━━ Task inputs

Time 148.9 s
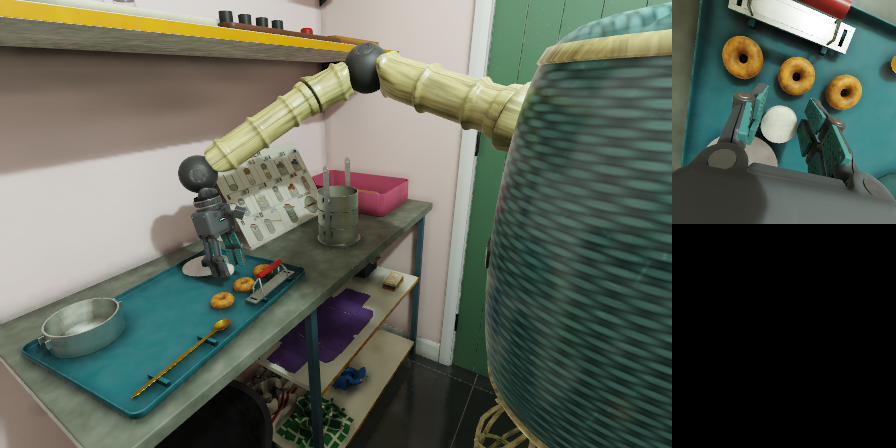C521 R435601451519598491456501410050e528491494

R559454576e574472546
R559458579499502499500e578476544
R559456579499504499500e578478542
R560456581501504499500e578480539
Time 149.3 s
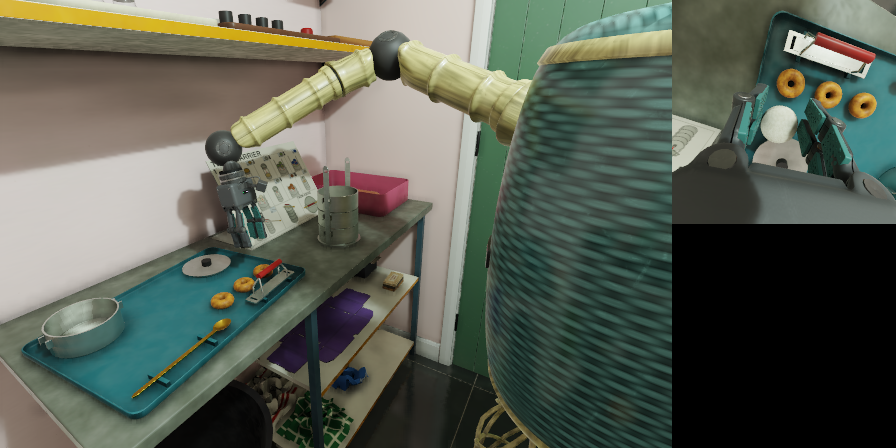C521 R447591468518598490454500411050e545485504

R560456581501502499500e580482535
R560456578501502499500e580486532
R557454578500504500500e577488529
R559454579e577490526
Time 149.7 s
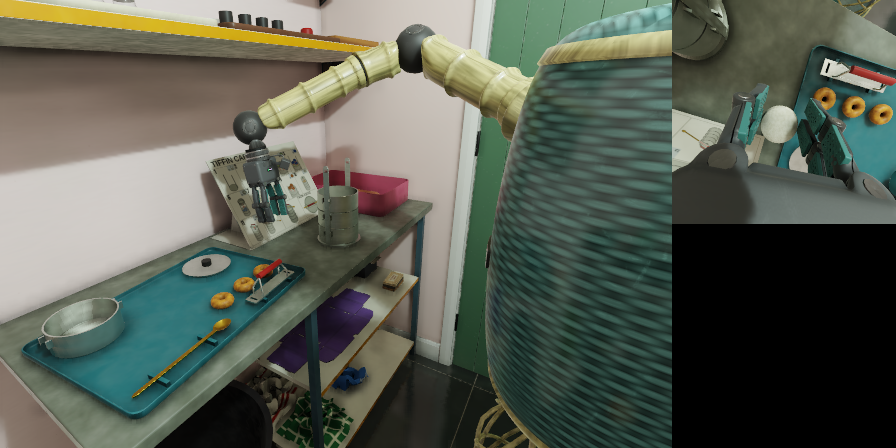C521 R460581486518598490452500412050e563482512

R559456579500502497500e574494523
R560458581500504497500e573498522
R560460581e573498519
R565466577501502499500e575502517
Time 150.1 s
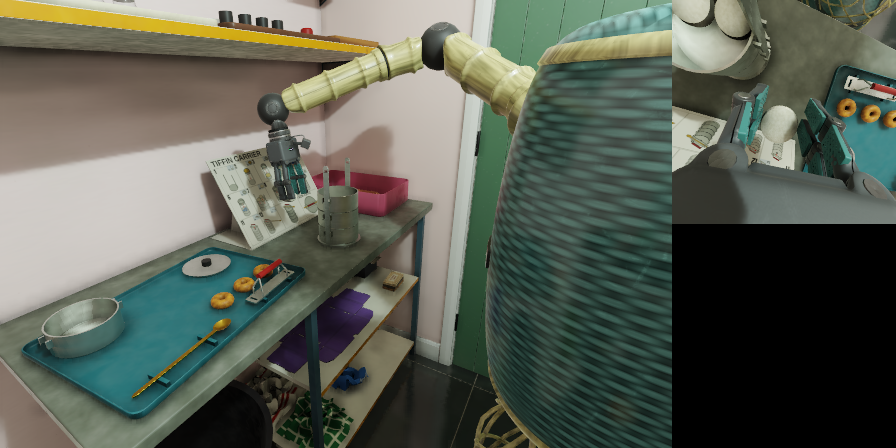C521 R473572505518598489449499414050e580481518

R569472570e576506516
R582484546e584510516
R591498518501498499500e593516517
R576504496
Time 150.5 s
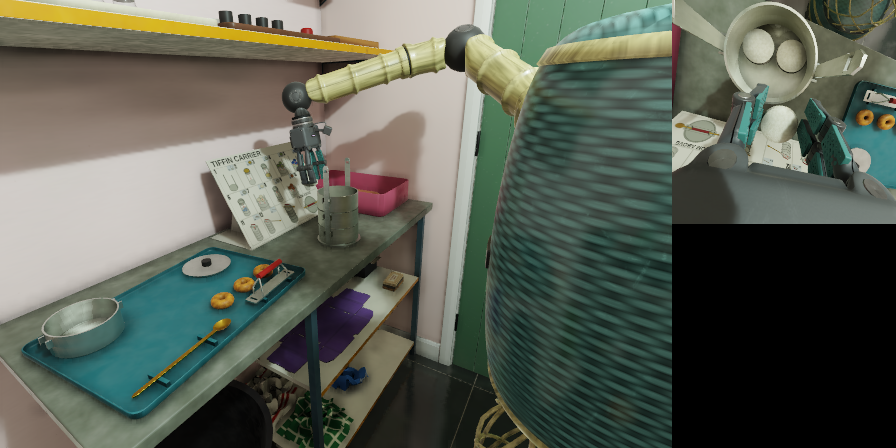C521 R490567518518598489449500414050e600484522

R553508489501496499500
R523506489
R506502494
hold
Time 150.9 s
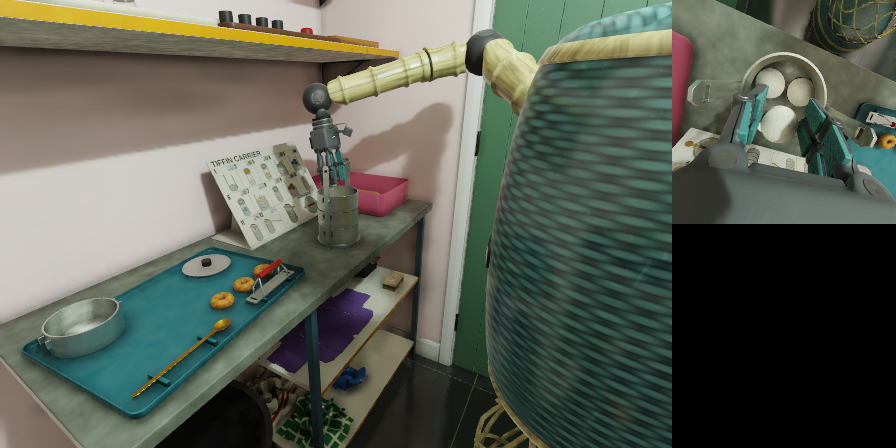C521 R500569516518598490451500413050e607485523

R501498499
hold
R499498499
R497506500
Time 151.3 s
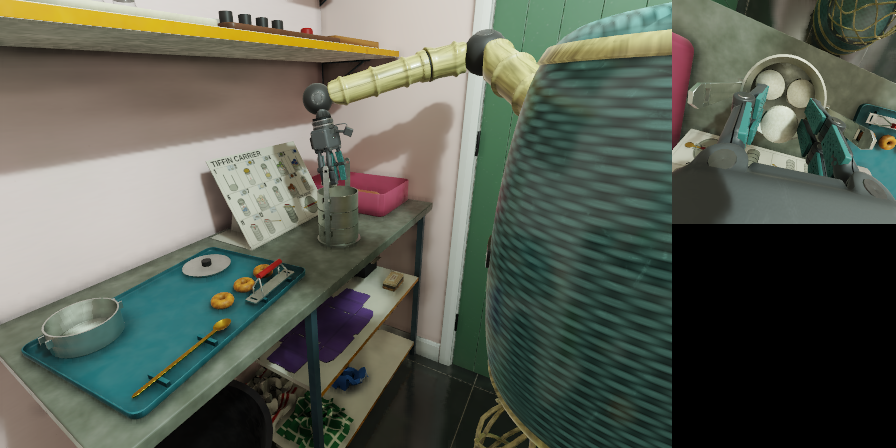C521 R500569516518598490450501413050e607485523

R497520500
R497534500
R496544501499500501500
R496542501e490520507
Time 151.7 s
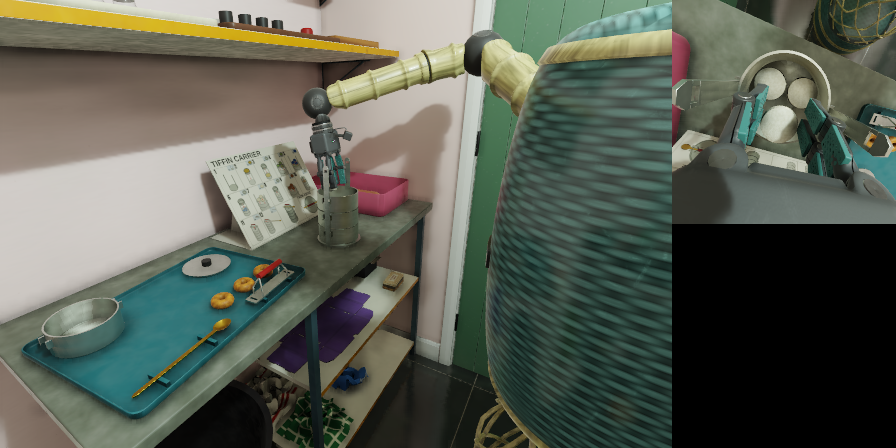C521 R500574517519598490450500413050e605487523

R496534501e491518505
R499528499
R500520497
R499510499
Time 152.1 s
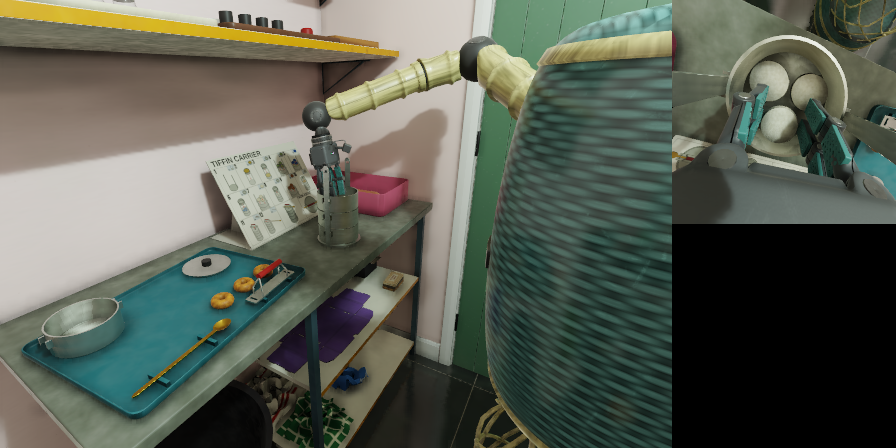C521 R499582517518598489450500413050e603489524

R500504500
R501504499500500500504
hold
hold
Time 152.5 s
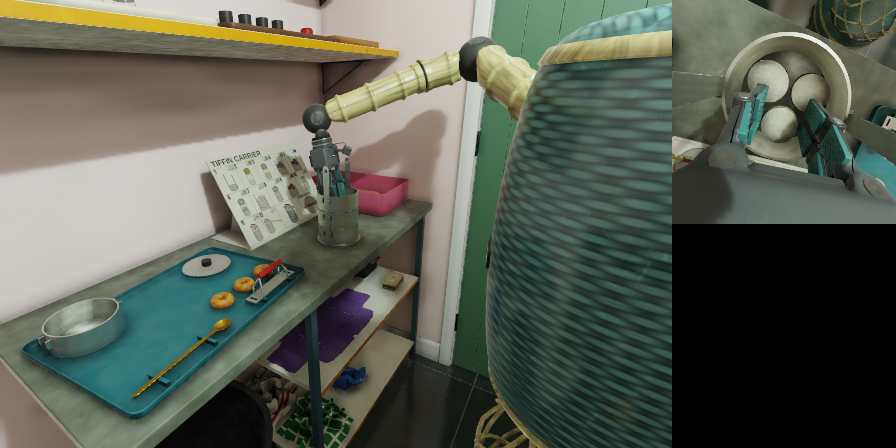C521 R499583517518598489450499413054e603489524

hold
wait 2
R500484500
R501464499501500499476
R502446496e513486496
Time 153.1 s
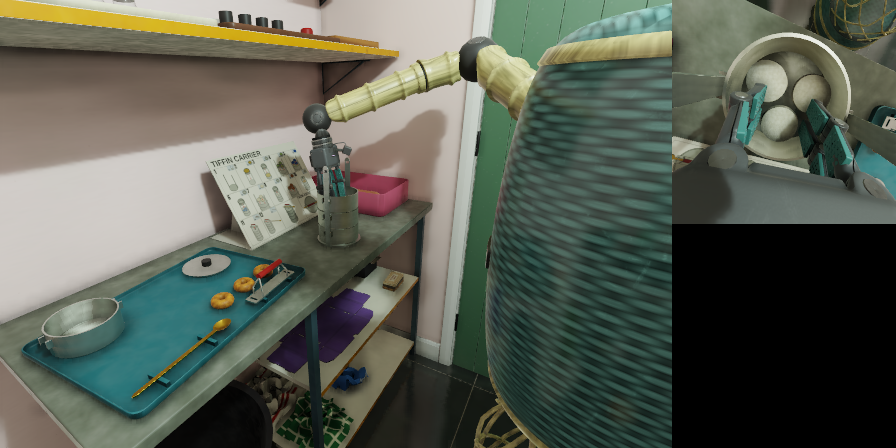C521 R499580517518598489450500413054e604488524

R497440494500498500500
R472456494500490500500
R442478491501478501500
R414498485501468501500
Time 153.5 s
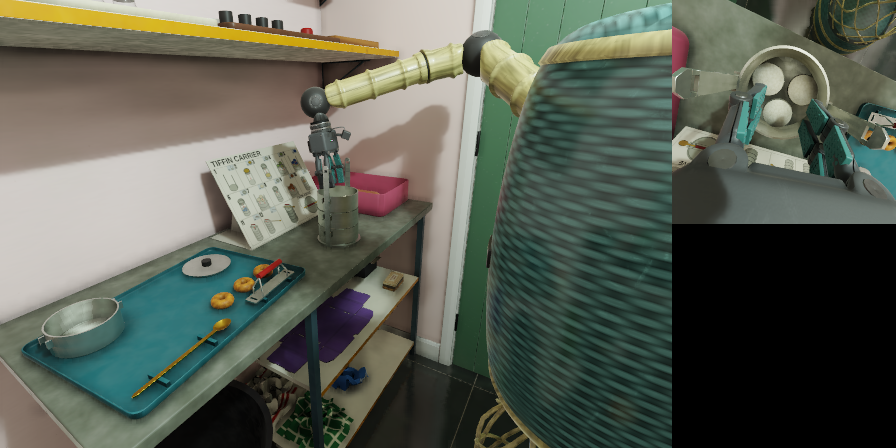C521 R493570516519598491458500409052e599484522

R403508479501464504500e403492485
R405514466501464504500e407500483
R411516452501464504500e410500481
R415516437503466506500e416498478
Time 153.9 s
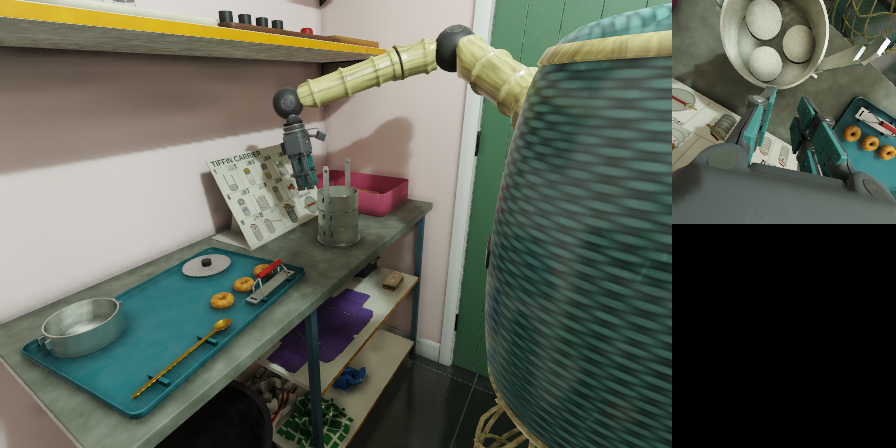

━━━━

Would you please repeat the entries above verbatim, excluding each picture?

Time 148.9 s
C521 R435601451519598491456501410050e528491494

R559454576e574472546
R559458579499502499500e578476544
R559456579499504499500e578478542
R560456581501504499500e578480539
Time 149.3 s
C521 R447591468518598490454500411050e545485504

R560456581501502499500e580482535
R560456578501502499500e580486532
R557454578500504500500e577488529
R559454579e577490526
Time 149.7 s
C521 R460581486518598490452500412050e563482512

R559456579500502497500e574494523
R560458581500504497500e573498522
R560460581e573498519
R565466577501502499500e575502517
Time 150.1 s
C521 R473572505518598489449499414050e580481518

R569472570e576506516
R582484546e584510516
R591498518501498499500e593516517
R576504496
Time 150.5 s
C521 R490567518518598489449500414050e600484522

R553508489501496499500
R523506489
R506502494
hold
Time 150.9 s
C521 R500569516518598490451500413050e607485523

R501498499
hold
R499498499
R497506500
Time 151.3 s
C521 R500569516518598490450501413050e607485523

R497520500
R497534500
R496544501499500501500
R496542501e490520507
Time 151.7 s
C521 R500574517519598490450500413050e605487523

R496534501e491518505
R499528499
R500520497
R499510499
Time 152.1 s
C521 R499582517518598489450500413050e603489524

R500504500
R501504499500500500504
hold
hold
Time 152.5 s
C521 R499583517518598489450499413054e603489524

hold
wait 2
R500484500
R501464499501500499476
R502446496e513486496
Time 153.1 s
C521 R499580517518598489450500413054e604488524

R497440494500498500500
R472456494500490500500
R442478491501478501500
R414498485501468501500
Time 153.5 s
C521 R493570516519598491458500409052e599484522

R403508479501464504500e403492485
R405514466501464504500e407500483
R411516452501464504500e410500481
R415516437503466506500e416498478
Time 153.9 s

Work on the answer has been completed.